SDC: Smile Direct Club Background:
– SDC Stock has been volatile and it’s up 30% in a trading week. The amount of shares available to borrow has been incredibly low for the short-sellers. When the demand goes higher, the price of the stock also goes higher. Due to the sudden increase in stock price, the borrow fees also start to go higher and cost more to borrow.

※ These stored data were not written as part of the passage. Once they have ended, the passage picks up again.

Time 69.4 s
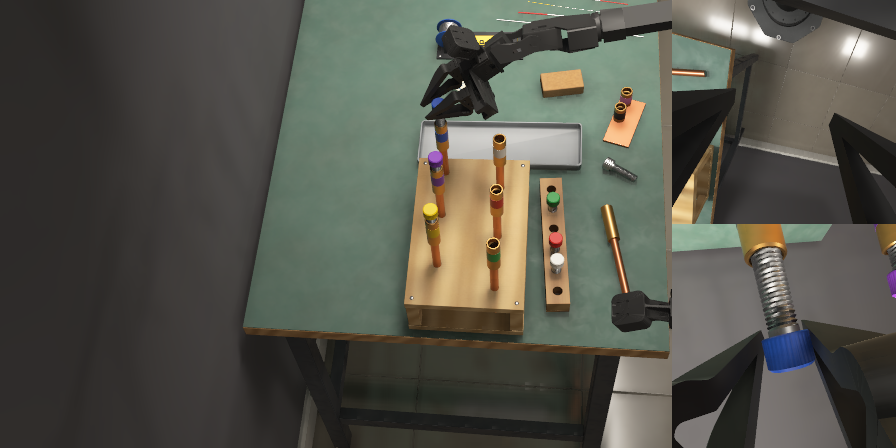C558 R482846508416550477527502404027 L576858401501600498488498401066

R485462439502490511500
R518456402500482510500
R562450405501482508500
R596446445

Borrowing stocks or also known as shorting a stock can be a risky trade since there is no limit on how high the stock could go. When the stock price keeps going higher, the premium to borrow and interest fees also starts to climb higher rapidly. Shorting a stock means, you are betting a stock will go down by the expiration date and you promise to give back the stock you borrowed.
The worst thing that can happen is if the stock price goes against you, and keep going higher, the broker can ask you to cover the short and give back the shares you borrowed. This also means bad for the margin accounts since you will be paying higher interest and margin calls.
SDC stock is showing the same pattern of Short Squeeze potential due to the high amount of stocks that was shorted. Long-term investors, who believed in the business and fundamentals, will definitely be rewarded with an increase in the stock price.
SDC STOCK PRICE
|Short Interest||34,238,580 shares|
|Short Interest Ratio||0.94 Days to Cover|
|Short Interest % Float||34.49%|
There are about 150,000 shares available to borrow since our last update.
Short Borrow Rate
The short borrow rate more than double last Friday, September 17, 2021.